There was some mention somewhere that RH will support the python 2.7 appstream for RHEL 8 as long as RHEL 7.x is supported. Which coincidentally is June 2024, so, yeah.


It's interesting to see that languages try to get features that other languages have.

In Swift they have position argument in block from the start

    users.map{$0.name}
now they want to add Ruby's &:attr feature[1]

    users.map(\.name)
Maybe the best feature user want is the one other languages have. Or this is just Blub Paradox[2] in real life.

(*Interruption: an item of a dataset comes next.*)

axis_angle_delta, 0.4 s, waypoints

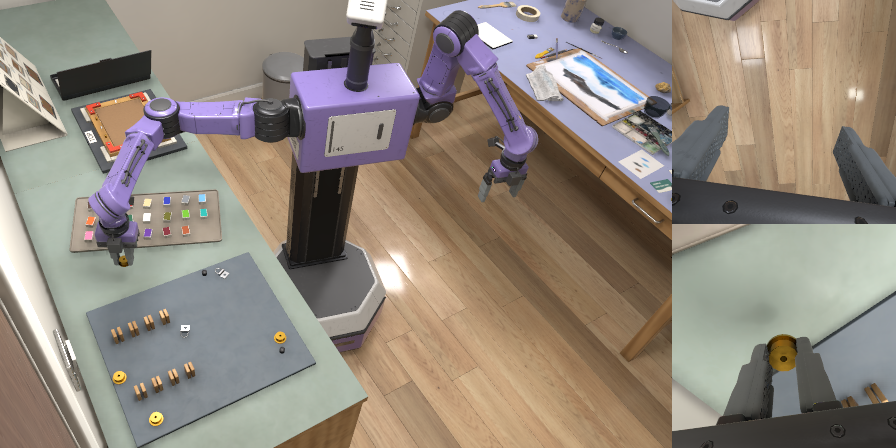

[1]: https://github.com/apple/swift-evolution/blob/master/proposa... [2]: http://www.paulgraham.com/avg.html

edit: grammar


They both look ugly to me. Furthermore, there is a cognitive burden. There is nothing to think about in

  users.map{|u| u.name}
I even use to write it more explicitly as

  users.map{|user| user.name}
The short forms

  users.map{&:name}
  users.map{@1.name}
are like "oh wow, what does that mean?" and I've been using Ruby since 2005. And the ugliness...


It's not

  users.map{&:name}
but

  users.map(&:name)

The &something syntax to pass on a block is very old syntax to allow passing on a block that is reified as a Proc, it mirrors the syntax used to receive a block (if you don't want to use, or can't use yield, for example because you need to pass on the block to another method).

e.g.

   def apply_to_all(&callback)
     @all.each(&callback)
   end
or

   def initialize(a, b, c, &block)
     @a = a
     super(b, c, &block)
   end

The only thing that &:symbol adds is that it defines to_proc on Symbols to create a Proc object that sends the symbol to it's first parameter, you could define it yourself if Ruby didn't already, and in fact it was first defined by users of Ruby before it became part of Ruby core.

Definition:

   class Symbol
     def to_proc
        return Proc.new {|receiver| receiver.send(self)}
     end
   end
This definition allows `["1", "2", 3].map(&:to_i)` to work in Ruby 1.8.6, which otherwise doesn't support it.


Thanks. As you see I dislike that syntax so much that I never learned how to write it. It's not something I'll actively use.


I don't actually mind the syntax that much, `&` on a symbol just gives you a proc for calling `send` on the first argument. What bothers me is the limitations. If you're going to have special case syntax to avoid having a useless first argument why not go all the way?

Something like this would have made a lot more sense imo:

    users.map { .name.uppercase + '3' }
    numbers.map { * 3 }


The last one looks a lot like Haskell:

  map (* 3) numbers


The reason for the limitation is that it was existing syntax, with a different purpose (see the sibling post to yours).


The cognitive burden argument is completely subjective. If you’re used to point-free programming, the first short form probably requires less cognitive burden. To me, it makes way more sense to think about “map the users list over the function that returns name” rather than “map the users list over a brand new anaonymous function that takes a user and calls the name method on it.”


Another way to look at it is that cross-pollination is a good measure of the merit of a language feature. If one language invents it another a dozen other popular languages adopt it, it's probably a good idea, and its proliferation is good for everyone.


Ruby's bundler is pretty neat. It's one of the first systems that introduced lock files.


Since we can reference other requirements with `-r req-dev.txt` inside requirements.txt . Current requirements.txt isn't really machine-readable without firing up a full Python interpreter.